Well, the Senate voted 97 to 1 to temporarily suspend the federal government's pumping of crude oil into the Strategic Petroleum Reserve, with Republicans voting with Democrats despite President Bush's veto threat. So they're pretty worried.

Bush has insisted that it's necessary to fill the reserve so that the nation will be better able to withstand an unforeseen emergency, like a disruption in global oil supplies. Evidently the only senator who voted the way the president wanted the Senate to was Sen. Wayne Allard, a Colorado Republican who, co-incidentally, isn't running for re-election.

But many lawmakers and some energy-industry experts have questioned the wisdom of pumping oil back into the ground when people are paying almost $4 a gallon for gas and oil topping $120 a barrel. (The reserves being put in underground caverns in Louisiana and Texas.)

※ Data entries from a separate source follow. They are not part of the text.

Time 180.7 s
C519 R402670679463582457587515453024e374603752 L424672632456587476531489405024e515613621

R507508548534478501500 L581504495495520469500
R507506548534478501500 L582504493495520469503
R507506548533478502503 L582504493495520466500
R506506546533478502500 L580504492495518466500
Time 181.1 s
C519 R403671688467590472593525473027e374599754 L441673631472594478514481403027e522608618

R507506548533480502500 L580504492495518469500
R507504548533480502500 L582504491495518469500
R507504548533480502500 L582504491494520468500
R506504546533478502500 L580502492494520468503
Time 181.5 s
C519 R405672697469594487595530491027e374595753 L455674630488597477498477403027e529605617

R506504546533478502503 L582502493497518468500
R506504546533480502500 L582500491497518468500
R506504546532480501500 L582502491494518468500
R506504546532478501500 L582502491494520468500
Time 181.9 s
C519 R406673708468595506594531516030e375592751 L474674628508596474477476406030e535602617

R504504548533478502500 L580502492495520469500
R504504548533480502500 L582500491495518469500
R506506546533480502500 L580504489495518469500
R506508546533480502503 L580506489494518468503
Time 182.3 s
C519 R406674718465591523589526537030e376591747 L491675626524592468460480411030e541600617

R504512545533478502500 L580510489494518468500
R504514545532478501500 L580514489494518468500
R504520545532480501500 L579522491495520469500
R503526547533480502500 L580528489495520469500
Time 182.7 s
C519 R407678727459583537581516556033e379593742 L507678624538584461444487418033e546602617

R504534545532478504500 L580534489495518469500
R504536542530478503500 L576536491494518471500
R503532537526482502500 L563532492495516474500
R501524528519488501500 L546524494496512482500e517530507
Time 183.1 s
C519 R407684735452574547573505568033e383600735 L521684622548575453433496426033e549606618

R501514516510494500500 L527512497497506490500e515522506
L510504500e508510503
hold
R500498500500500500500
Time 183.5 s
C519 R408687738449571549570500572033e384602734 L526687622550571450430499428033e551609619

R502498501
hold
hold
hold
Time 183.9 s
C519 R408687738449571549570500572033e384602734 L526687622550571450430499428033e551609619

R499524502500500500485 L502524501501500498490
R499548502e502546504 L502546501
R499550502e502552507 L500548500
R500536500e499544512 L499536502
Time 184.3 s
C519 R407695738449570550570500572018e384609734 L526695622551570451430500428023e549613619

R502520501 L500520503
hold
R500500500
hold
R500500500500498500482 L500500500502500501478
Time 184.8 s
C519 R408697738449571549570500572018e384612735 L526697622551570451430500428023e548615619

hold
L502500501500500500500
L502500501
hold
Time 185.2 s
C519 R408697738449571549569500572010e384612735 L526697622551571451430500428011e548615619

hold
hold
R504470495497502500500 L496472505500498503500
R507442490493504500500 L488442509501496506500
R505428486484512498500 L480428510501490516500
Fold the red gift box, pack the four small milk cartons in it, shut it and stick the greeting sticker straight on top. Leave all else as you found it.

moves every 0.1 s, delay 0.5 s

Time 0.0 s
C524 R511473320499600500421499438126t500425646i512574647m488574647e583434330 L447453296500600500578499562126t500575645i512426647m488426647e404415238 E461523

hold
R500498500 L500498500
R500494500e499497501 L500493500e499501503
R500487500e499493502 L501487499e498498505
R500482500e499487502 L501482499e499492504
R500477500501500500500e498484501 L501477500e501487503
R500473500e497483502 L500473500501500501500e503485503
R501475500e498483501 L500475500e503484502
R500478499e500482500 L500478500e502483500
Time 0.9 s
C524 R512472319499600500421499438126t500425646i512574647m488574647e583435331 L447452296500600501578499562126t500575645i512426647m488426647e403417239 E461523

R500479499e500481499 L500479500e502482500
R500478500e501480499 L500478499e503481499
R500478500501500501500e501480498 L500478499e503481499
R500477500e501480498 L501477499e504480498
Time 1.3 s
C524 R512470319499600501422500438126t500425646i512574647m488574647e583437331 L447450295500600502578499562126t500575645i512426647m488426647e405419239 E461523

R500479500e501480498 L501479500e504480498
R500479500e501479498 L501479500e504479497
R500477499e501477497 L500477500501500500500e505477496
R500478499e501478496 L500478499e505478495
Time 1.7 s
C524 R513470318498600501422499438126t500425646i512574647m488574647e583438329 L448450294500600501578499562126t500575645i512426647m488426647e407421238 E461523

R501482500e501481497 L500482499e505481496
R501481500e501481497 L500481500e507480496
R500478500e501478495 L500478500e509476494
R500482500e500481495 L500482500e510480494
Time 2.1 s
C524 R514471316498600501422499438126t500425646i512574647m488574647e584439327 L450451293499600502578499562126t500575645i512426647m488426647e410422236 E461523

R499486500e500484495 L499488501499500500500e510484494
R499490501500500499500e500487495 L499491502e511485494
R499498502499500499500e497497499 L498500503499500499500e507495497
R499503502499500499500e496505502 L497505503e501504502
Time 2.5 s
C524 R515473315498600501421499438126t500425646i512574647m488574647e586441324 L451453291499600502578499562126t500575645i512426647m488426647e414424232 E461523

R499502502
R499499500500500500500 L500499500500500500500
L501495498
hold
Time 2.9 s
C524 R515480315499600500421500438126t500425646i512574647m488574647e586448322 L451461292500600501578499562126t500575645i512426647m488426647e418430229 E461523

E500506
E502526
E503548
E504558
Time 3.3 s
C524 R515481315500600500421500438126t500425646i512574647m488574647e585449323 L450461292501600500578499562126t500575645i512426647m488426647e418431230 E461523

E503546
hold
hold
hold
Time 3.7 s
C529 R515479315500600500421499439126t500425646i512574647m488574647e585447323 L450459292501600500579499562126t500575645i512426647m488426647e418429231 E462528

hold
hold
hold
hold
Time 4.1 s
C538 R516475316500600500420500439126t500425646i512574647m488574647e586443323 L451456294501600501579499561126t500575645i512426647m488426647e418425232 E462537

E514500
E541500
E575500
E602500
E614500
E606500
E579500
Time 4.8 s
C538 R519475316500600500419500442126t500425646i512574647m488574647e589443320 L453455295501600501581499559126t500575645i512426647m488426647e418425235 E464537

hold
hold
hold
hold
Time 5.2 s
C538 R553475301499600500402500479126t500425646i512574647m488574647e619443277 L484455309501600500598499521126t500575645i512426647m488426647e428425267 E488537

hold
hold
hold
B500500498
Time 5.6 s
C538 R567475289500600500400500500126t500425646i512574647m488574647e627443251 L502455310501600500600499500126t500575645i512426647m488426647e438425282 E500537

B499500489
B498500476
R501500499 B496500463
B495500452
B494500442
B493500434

The oil being pumped into the SPR is sweet crude, the low-sulfur good stuff that can be readily made into gas and diesel fuel.

Here's a snippet of a Congressional Quarterly story with some additional details:

The Senate defied the White House Tuesday with a bipartisan vote to require a temporary halt to the oil deposits in the Strategic Petroleum Reserve, as the House prepared to pass its own mandate later in the day.

The Senate by 97-1 adopted an amendment to unrelated legislation (S 2284) overhauling the national flood insurance program that would temporarily suspend shipments to the SPR.